Walking across the main entry hall, he checked the incoming flight board. The next flight from Athens, via Rome this time, was due to arrive at 2:15, barely a half hour from now.
He took the stairs up to the mezzanine where he got a spot at a stand-up table in the
bierstube
from which he had a clear line of sight to the exit doors from customs.
If a message had been sent ahead, they would easily spot him here. If someone was coming on the next flight, he would spot them.
Sipping his beer he watched the comings and goings below in the main arrivals hall.
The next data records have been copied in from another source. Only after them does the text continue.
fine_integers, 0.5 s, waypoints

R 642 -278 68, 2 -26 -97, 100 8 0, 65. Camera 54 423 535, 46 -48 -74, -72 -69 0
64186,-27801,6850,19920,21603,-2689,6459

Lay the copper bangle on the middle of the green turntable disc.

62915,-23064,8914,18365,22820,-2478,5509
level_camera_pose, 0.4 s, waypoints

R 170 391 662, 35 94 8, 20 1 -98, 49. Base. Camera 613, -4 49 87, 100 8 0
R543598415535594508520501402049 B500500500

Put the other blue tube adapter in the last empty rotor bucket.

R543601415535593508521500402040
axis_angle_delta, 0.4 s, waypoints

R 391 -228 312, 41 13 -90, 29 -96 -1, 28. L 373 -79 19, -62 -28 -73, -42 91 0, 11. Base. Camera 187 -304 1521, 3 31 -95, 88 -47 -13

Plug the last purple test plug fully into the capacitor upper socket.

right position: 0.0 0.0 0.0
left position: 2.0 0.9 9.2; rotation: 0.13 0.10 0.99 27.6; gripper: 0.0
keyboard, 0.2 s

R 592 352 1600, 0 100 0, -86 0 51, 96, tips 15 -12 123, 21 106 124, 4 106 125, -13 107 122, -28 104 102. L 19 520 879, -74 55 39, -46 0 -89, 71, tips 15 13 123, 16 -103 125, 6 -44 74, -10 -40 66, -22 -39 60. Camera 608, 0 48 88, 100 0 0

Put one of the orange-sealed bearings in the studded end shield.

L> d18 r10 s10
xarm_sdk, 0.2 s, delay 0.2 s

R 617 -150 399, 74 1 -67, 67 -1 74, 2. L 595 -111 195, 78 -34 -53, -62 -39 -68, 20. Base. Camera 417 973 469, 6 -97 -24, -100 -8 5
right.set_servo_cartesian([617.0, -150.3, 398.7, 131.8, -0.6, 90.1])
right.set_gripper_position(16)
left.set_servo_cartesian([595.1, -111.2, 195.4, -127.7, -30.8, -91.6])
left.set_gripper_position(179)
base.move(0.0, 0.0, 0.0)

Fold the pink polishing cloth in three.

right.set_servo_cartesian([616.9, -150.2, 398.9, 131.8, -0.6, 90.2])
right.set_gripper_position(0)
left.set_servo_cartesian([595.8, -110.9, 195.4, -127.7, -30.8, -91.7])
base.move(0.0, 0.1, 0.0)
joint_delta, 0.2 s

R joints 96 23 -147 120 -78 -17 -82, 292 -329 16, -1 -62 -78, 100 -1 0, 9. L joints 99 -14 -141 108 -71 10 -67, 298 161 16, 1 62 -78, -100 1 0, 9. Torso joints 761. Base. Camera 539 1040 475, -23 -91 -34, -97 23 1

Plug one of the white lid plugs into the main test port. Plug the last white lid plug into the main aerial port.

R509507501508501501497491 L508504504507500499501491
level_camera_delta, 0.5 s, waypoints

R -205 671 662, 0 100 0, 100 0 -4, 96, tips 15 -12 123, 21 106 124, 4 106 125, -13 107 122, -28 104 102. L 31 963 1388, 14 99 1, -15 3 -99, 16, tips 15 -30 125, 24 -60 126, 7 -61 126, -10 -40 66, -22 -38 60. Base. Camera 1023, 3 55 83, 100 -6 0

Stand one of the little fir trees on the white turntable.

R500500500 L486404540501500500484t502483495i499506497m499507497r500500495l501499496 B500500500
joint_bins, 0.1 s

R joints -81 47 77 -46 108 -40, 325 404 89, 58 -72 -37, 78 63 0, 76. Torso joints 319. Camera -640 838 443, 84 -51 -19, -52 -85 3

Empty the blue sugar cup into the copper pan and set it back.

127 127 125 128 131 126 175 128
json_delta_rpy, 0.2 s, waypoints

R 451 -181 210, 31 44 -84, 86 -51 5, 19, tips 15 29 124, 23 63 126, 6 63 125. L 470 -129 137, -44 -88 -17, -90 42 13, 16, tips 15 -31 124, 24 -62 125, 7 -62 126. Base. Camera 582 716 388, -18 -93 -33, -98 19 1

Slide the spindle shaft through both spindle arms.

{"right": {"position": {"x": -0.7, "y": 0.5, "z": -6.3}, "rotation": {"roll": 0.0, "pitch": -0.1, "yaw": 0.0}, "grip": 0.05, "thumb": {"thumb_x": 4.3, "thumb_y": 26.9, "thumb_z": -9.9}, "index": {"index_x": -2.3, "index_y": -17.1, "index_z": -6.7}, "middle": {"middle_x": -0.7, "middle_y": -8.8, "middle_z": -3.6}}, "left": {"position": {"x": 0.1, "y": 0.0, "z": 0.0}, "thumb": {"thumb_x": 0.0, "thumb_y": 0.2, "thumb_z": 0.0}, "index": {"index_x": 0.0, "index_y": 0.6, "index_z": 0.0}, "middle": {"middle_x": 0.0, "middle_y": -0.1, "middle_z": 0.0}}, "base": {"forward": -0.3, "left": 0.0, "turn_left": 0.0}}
Most of them were ordinary people, nine-to-fivers, some of them here in West Berlin on business, others with their families here on vacation.
His life had never been ordinary, certainly not his adult life, and often he found himself pining for something he could never quite reach. For a time when he'd lived in Switzerland, after he had left the Agency, he had tried for such a thing. But the Swiss Federal Police had set their watchdogs on him. Assassins, even retired assassins, were not to be trusted under any circumstances. The Swiss were pragmatic, they'd more or less left him to his own devices, so long as he kept his nose clean. But the moment Trotter had shown up with an assignment for him, his tenure in Switzerland was at an end. Nor could he ever go back, legally.
Too, he often thought about Marta Fredricks, the Swiss cop who'd been assigned to live with him so that they could keep closer tabs on his movements.
When he finally left Lausanne she'd told him that she had fallen in love with him. They had both known at the time that any life for them together would be impossible. Nevertheless he had telephoned her last year. They had talked for a few minutes, only that long, but he had been able to hear in her voice that she had gotten over him. She was on a new, exciting assignment. And besides, he told himself, she was Swiss. She would never leave her country. Her family and friends were all there. Her career, her life, was there. And there was absolutely nothing that he could offer her.
For instance, he thought, at this moment there would have been nothing for her to do except worry about him. It was a callous attitude, he knew, but he simply did not need that sort of excess baggage.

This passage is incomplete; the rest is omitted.